Hong Kong Exchanges and Clearing Limited and The Stock Exchange of Hong Kong Limited take no responsibility for the contents of this joint announcement, make no representation as to its accuracy or completeness and expressly disclaim any liability whatsoever for any loss howsoever arising from or in reliance upon the whole or any part of the contents of this joint announcement.

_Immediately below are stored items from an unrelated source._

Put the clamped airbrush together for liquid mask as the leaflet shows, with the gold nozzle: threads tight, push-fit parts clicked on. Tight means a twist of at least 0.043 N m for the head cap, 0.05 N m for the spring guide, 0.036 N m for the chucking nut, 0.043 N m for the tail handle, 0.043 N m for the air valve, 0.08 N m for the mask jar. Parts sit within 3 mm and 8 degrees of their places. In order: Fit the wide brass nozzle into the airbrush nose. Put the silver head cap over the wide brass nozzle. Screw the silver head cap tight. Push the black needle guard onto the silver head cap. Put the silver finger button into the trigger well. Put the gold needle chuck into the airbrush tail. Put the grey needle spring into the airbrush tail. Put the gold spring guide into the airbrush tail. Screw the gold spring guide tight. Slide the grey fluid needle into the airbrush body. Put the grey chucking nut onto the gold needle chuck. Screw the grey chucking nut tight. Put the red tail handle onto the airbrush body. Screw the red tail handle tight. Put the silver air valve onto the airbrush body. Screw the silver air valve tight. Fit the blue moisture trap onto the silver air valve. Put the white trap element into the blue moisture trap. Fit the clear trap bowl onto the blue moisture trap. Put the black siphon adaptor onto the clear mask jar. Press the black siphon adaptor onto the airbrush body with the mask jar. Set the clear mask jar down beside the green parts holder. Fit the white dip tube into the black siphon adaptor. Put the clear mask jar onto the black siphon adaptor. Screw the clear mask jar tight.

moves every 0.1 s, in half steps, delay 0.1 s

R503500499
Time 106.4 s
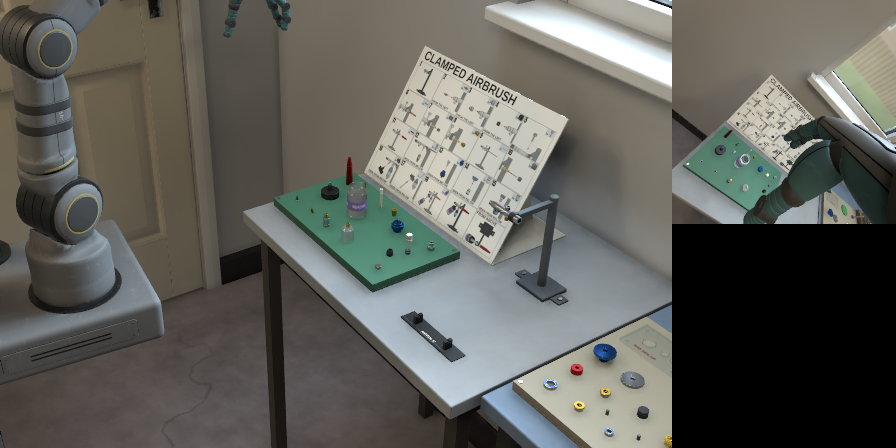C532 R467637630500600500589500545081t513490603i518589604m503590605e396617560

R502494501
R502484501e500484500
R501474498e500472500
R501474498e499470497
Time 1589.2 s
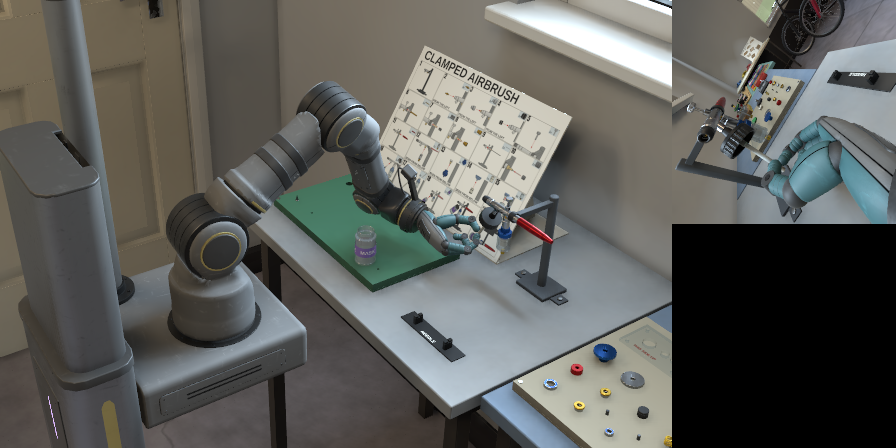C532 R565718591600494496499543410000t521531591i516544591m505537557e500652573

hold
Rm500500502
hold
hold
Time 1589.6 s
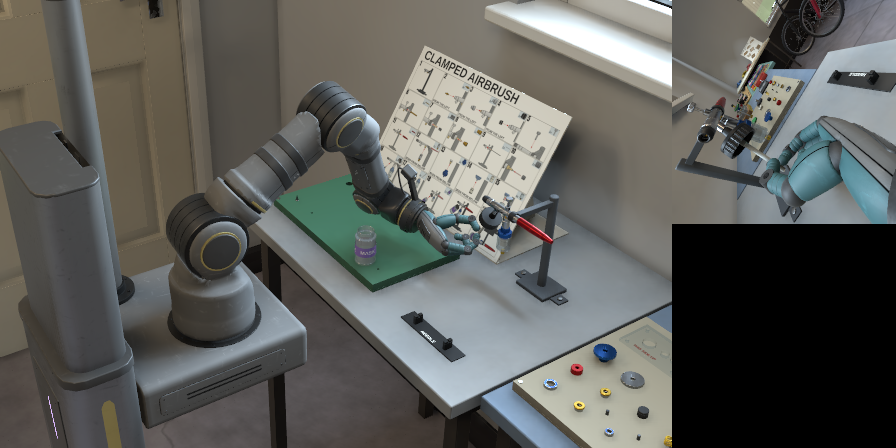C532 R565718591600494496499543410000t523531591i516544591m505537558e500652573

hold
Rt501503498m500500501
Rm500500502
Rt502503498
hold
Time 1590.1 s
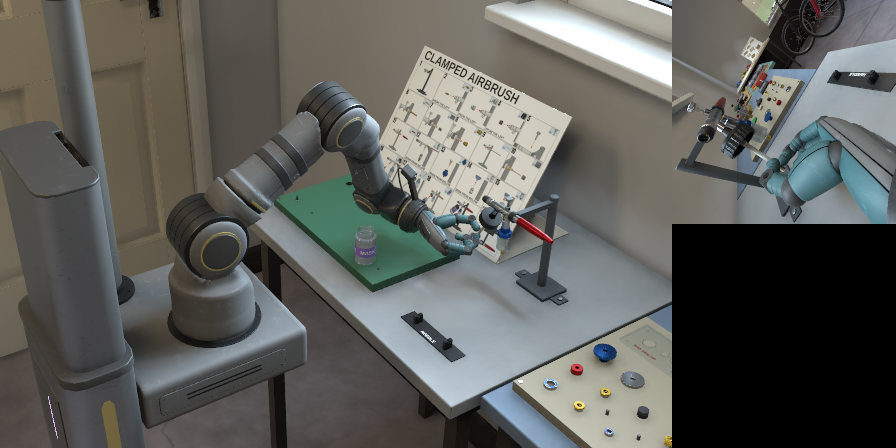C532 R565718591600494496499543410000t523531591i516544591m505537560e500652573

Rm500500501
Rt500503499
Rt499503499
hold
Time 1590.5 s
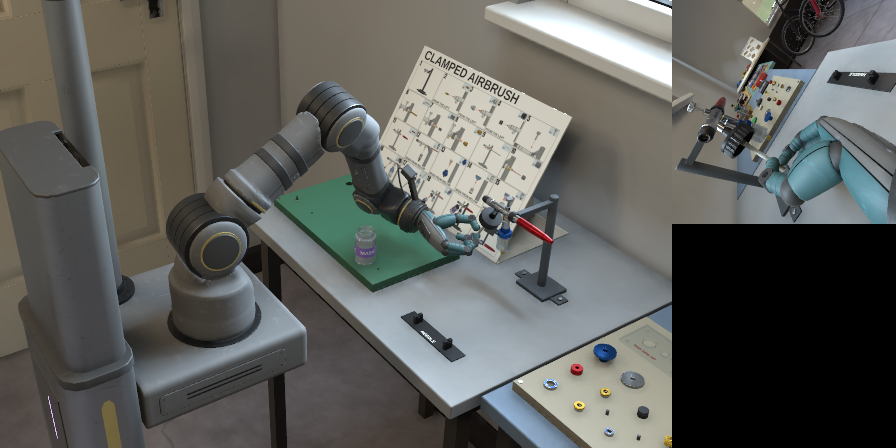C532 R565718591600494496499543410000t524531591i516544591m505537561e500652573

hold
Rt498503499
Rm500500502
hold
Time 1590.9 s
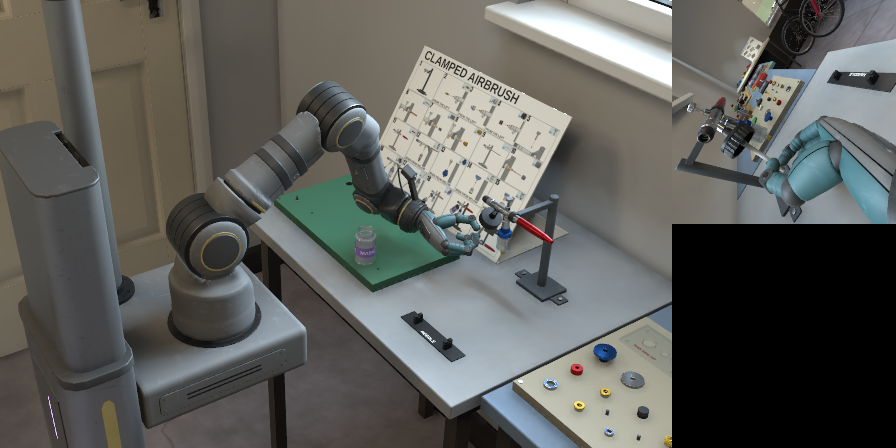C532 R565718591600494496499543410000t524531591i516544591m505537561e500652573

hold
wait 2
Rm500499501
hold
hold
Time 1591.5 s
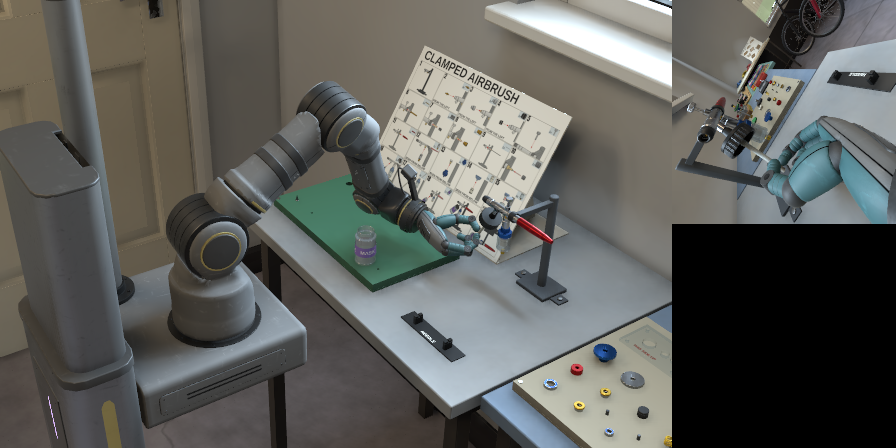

This joint announcement appears for information purposes only and is not intended to and does not constitute, or form part of, any offer to purchase or subscribe for or an invitation to purchase or subscribe for any securities of the Offeror or the Company or the solicitation of any vote or approval in any jurisdiction, nor shall there be any sale, issuance or transfer of securities of the Company in any jurisdiction in contravention of applicable law.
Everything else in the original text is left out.